Man hat das Gefühl, wir sitzen auf einem Pulverfass. Russland rüstet auf; manche rechnen mit einem russischen Angriff auf Europa; ein Krieg zwischen den USA und China wird prognostiziert. Welche Szenarien sind realistisch?

Perović: Realistisch ist, was wir als realistisch annehmen – eine «objektive» Realität gibt es ohnehin nicht. In meinem Verständnis hat Russland den Krieg gegen die Ukraine begonnen, weil man im Kreml glaubte, diesen Staat schnell unter Kontrolle zu bringen, und dieser Angriff russischen geopolitischen Grossmachtambitionen entsprach. Es ging also um die Ukraine, die Putin als Teil der «russischen Welt» sieht, und nicht um Polen oder andere europäische Staaten. Doch jeder Krieg hat seine eigene Dynamik. Die ukrainische Seite hat gut verstanden, dass der Westen die Ukraine eher unterstützt, wenn glaubhaft gemacht werden kann, dass es hier nicht nur um die Ukraine, sondern um die Verteidigung Europas geht. Inzwischen ist es völlig belanglos, ob das so stimmt oder nicht, denn Russland und Europa befinden sich längst in einer Eskalationsspirale, in der jede Seite mit dem Schlimmsten rechnet und entsprechend aufrüstet. Gut wäre, wenn wir aus dieser Spirale möglichst rasch wieder herauskommen würden. Dafür muss jedoch zunächst der Krieg in der Ukraine enden.

Wenn sich Russland und die USA nicht an die Ordnung halten: Warum sollte China dies tun – und darauf verzichten, Taiwan anzugreifen?

Diggelmann: Die Grosswetterlage spielt China zweifellos in die Hände. Die USA haben durch den Politikwechsel massiv an Legitimation eingebüsst – wenn sie heute von Werten sprechen, wirkt das nicht einmal mehr doppelbödig, sondern eher grotesk. Dieser Verlust an Soft Power erleichtert es China, eine Führungsrolle für den Globalen Süden zu beanspruchen und sich als verlässlichen Partner anzubieten. Und gleichzeitig eher still auf die Rückeroberung Taiwans hinzuarbeiten. Es gibt bekannt gewordene Planungen Chinas, bis 2027 über die Fähigkeit zu einem Angriff auf Taiwan zu verfügen. Der CIA-Direktor sagte deshalb 2023, man müsse ab diesem Jahr real mit einem Angriff rechnen. Ob es aber in Chinas Interesse ist, diesen Schritt zu tun, ist eine andere Frage. Zurzeit kann es seine Macht auf weniger riskante Weise äusserst effektiv vergrössern. Es bringt kleine Länder durch grosszügige Kredite in seine Abhängigkeit. Aber keine Frage: Ein solcher Angriff ist möglich, Taiwan hat für China die Bedeutung einer prinzipiellen Frage.  

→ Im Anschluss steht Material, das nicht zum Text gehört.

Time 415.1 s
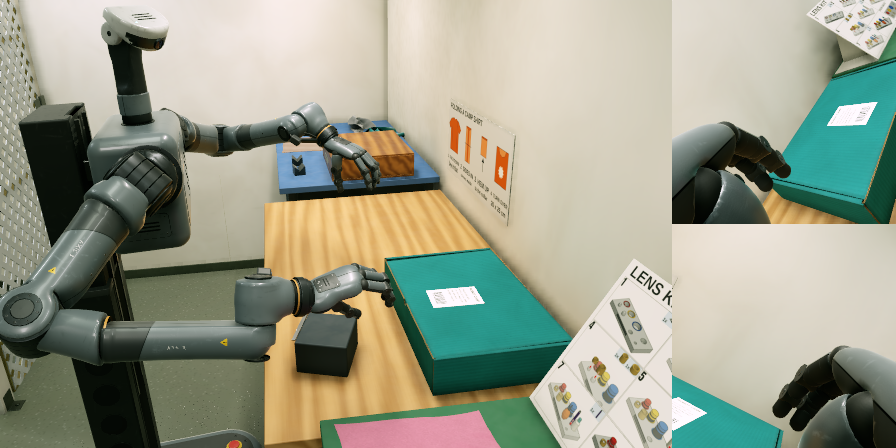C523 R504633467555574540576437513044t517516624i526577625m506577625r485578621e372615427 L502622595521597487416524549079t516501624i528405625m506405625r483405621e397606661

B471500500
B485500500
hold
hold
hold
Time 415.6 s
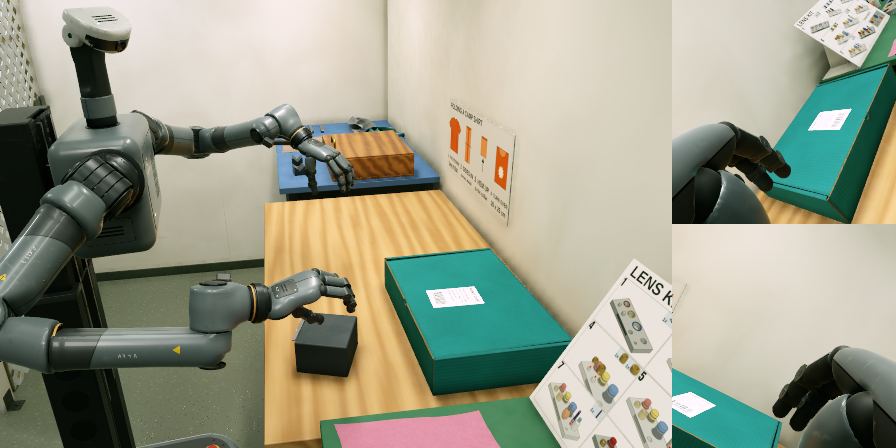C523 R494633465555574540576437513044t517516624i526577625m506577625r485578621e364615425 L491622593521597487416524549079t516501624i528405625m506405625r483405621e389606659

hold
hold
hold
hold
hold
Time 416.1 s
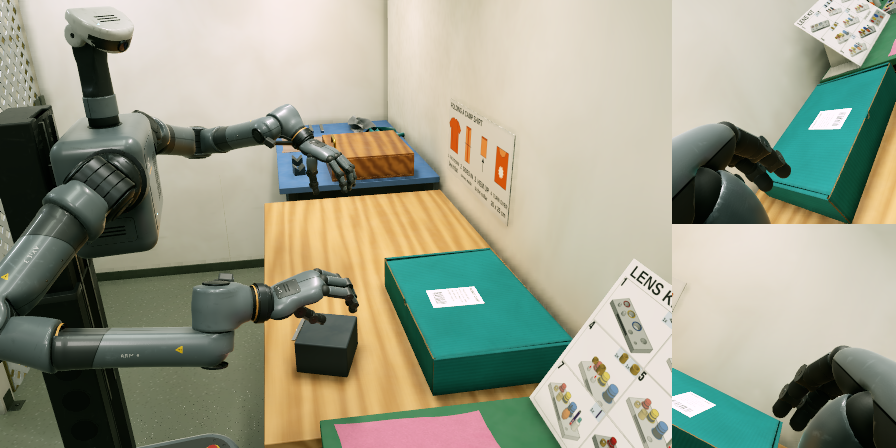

Sind Sie pessimistisch oder optimistisch für die nächsten zwei, drei Jahre?

Perović: Als Historiker bin ich mit Prognosen zurückhaltend. Ich versuche, die Situation nüchtern zu analysieren. Bei allen rhetorischen Gefechten, die wir erleben, ist es wichtig, dass wir den Akteuren stets eine gewisse Rationalität unterstellen, auch wenn es nicht die unsere ist. Wenn es uns gelingt, Handlungslogiken zu entschlüsseln, dann lichtet sich vielleicht der Nebel. Szenarien wie «Russland will ganz Europa unterwerfen» scheinen mir nicht in der Logik dessen zu liegen, wie der Kreml die Welt sieht, und tragen wenig dazu bei, die russische Politik zu erklären.

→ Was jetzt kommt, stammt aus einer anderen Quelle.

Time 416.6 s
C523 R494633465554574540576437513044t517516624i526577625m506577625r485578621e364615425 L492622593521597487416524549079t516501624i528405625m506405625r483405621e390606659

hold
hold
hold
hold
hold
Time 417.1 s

Diggelmann: Ich bin weder Optimist noch Pessimist. Als Wissenschaftler müssen wir möglichst genau hinschauen und ein Gespür für realistische Szenarien entwickeln. Und Potenziale für Verbesserungen beleuchten. Dazu gehört, die Fahne des Völkerrechts hochzuhalten – auch und gerade in der Krise. Als einer gemeinsamen internationalen Sprache.

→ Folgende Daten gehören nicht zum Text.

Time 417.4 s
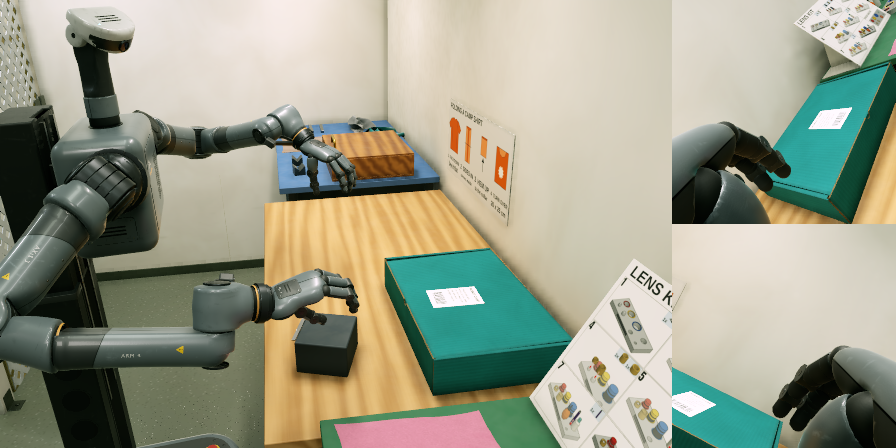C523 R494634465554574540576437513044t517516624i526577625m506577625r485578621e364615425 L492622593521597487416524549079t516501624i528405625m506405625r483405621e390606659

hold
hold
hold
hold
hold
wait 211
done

Perović: Wir können die Welt von hier aus ohnehin nicht gross verändern – erst recht nicht als Kleinstaat wie die Schweiz. Aber wir können uns selbst Sorge tragen: unserer Demokratie, unserer Rechtsstaatlichkeit. Das gilt auch für Europa. Das ist eine Stärke, die Europa auszeichnen kann.